Ora vanno certamente poste due domande: la prima riguarda la data di tale conclusione, va cioè ritenuta valida la data d’inaugurazione della mostra suddetta, ossia il 2011, come termine del postmoderno o è invece da ritenere il 1990, suggerito dal titolo stesso dell’esposizione, la sua conclusione come logica vorrebbe; la seconda domanda concerne invece l’identità delle tre epoche storico-culturali succedutesi, la cui mancata comprensione inficerebbe la stessa asserzione e l’interrogativo a essa connesso.

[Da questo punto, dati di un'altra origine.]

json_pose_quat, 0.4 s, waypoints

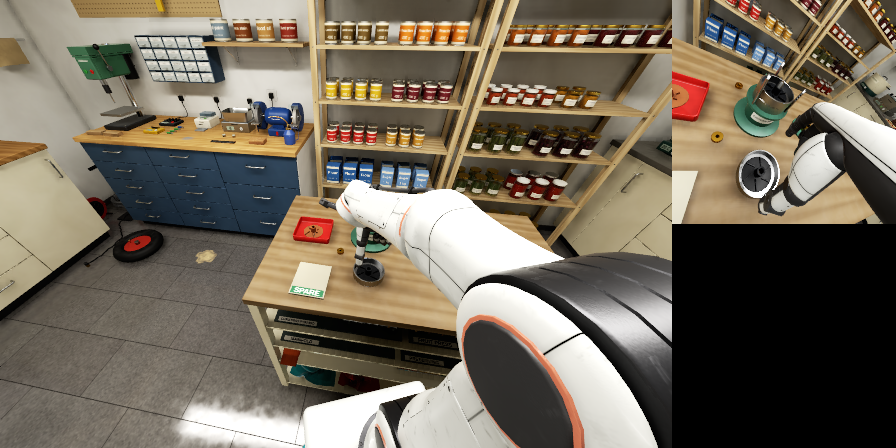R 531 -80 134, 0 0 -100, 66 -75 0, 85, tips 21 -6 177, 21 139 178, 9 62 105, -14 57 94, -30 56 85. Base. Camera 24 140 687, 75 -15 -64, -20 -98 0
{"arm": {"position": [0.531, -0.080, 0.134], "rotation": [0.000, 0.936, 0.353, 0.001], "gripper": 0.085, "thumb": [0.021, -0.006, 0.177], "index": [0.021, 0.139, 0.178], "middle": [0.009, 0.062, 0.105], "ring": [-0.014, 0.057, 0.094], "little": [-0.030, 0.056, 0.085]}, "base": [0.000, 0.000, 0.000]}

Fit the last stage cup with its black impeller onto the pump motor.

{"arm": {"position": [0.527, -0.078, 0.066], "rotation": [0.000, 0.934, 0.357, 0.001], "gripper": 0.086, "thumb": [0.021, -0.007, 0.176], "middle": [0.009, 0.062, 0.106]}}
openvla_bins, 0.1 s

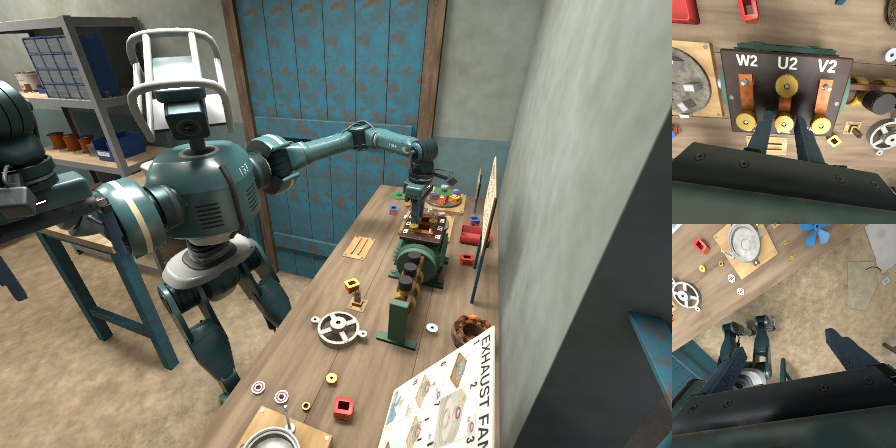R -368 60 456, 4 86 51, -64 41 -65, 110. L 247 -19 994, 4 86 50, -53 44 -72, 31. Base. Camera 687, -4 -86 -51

Tutto ha inizio con la nascita dell’età contemporanea, che si fa coincidere con il 1789, data della rivoluzione francese, la quale muovendo dalle posizioni illuministe, a carattere scientifico-positiviste, apporta profondi mutamenti nella struttura socio-culturale e socio-economica del tempo, determinando l’avvio dell’era borghese essenzialmente tramite due vie: da una parte l’espansione culturale in senso democratico, non più appannaggio dei soli nobili, tramite la scolarizzazione, la nascita dell’informazione, dei musei, dell’enciclopedia, della letteratura di genere o paraletteratura e la nascita di nuove discipline, come l’archeologia e l’antropologia, delineeranno la fisionomia dell’immaginario culturale così come oggi lo conosciamo; l’altra via, che muove i suoi primi passi in Inghilterra con la prima rivoluzione industriale, determina la nascita del capitalismo e del potere economico e politico da parte della classe media, anch’esso sottratto alla classe nobile, che per mezzo della produzione industriale consente un abbassamento dei costi dei prodotti e un loro consumo diffuso, e di conseguenza, un crescente benessere materiale. È in questo medesimo periodo che nasce il catasto e il concetto di proprietà privata, con un confinamento sempre più stringente delle aree geografiche. Il modernismo s’innesterà, sul finire del XIX secolo e l’inizio del XX secolo, in questo processo, che pur mantenendone i caratteri di emancipazione evoluzionistica, a seguito degli orrori e delle devastazioni della prima guerra mondiale, inizia altresì ad avvertirne le prime incrinature.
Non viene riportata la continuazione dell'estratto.